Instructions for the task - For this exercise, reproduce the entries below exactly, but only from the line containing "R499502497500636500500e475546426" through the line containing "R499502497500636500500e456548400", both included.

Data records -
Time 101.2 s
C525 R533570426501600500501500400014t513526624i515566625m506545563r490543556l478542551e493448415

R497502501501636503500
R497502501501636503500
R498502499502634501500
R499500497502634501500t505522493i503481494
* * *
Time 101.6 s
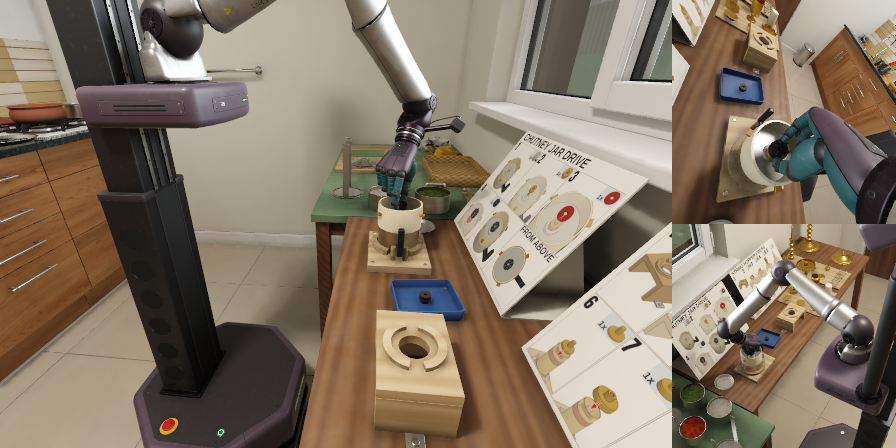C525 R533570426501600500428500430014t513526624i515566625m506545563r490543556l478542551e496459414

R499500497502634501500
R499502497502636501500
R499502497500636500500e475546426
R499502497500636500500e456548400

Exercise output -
R499502497500636500500e475546426
R499502497500636500500e456548400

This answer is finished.